Dan telepon dimatikan.

"Mik, kamu adalah orang pertama yang tahu soal Vian. Jangan kasih tahu siapa-siapa. Nanti biar aku sendiri yang kenalin sama Papa, Mama dan Yuan."

"Yah, terlanjur. Mas Deol nggak bilang dari kemarin. Sabtu itu saya bilang ke Ibuk kalau Mas Deol pergi sama pacar."

"Yang sudah terlanjur biarin aja. Soal nama, rahasiakan dulu." Mika mengangguk patuh. "Hari ini aku akan pulang telat lagi. Mau jalan-jalan sekalian makan malam sama dia. Kamu masih ingin parfum seperti milik Yuan, kan? Nanti aku belikan buat kamu." Parfum-parfumnya Yuan baunya enak, tapi mahal. Mika ingin parfum seperti itu, tapi sayang kalau gajinya berkurang cuma untuk beli parfum. Tawaran Deol kali ini sudah seperti rejeki durian runtuh buat Mika.

"Mau mau," jawabnya spontan.

Mika membawakan tas kerja Deol keluar kamar. Saat Deol menolak sarapan dan menolak numpang mobil Yuan, Mika juga yang mencarikannya alasan. Sebagai pembantu yang baik, membantu anak majikan sudah jadi kewajibannya. Apalagi dia akan dapat hadiah, ini jadi salah satu cara membalas kebaikan Deol.

"Beneran nggak mau sarapan dulu? Dibungkus, dibawa ke kantor gitu?"

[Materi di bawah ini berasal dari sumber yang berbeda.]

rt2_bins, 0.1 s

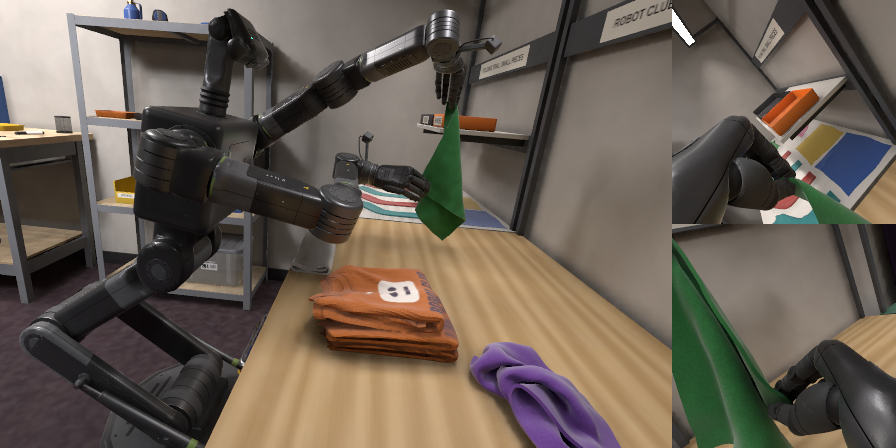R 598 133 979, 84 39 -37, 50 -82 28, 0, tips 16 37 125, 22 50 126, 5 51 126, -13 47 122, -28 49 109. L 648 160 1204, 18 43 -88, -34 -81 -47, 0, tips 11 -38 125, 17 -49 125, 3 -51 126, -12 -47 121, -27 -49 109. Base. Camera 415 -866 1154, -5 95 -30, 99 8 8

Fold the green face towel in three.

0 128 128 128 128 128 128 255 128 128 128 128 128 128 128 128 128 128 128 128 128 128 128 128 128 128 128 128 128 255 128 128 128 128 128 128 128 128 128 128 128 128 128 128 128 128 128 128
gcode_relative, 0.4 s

"Ya ampun, Ma. Aku ada janji sarapan sama Marco sambil ngomongin pekerjaan," dalih Deol. "Lagian taksi yang aku pesan sudah nunggu di luar."

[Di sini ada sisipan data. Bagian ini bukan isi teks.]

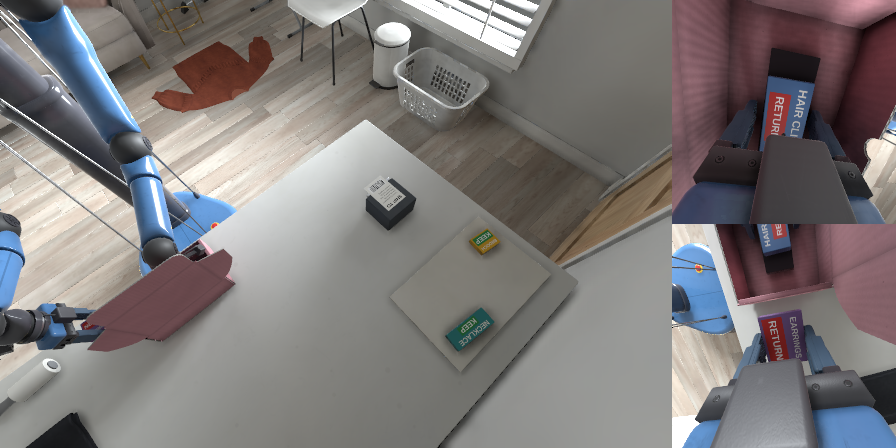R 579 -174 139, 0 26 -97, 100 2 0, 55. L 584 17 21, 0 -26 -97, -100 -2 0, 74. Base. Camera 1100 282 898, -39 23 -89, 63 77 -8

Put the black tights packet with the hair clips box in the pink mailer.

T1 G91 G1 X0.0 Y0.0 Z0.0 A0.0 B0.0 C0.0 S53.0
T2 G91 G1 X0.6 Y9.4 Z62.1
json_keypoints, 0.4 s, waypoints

"Ya udah, kalau begitu hati-hati!"

Deol berpamitan. Menerima tas dari Mika kemudian buru-buru keluar rumah. Mika tak diperbolehkan mengikutinya ke jalan. Seperti sebelumnya, dia membuka, naik dan menutup pintu mobil Pian dengan cepat. Masih berjaga-jaga agar tak ada yang melihat muka Pian. Setelah itu Deol baru bisa bernafas lega.

"Kenapa, De?" tanya Pian mendapati Deol bertingkah aneh.

"Ah enggak. Senang aja nggak bareng Papa atau Yuan. Mereka suka ngomel kalau aku nebeng."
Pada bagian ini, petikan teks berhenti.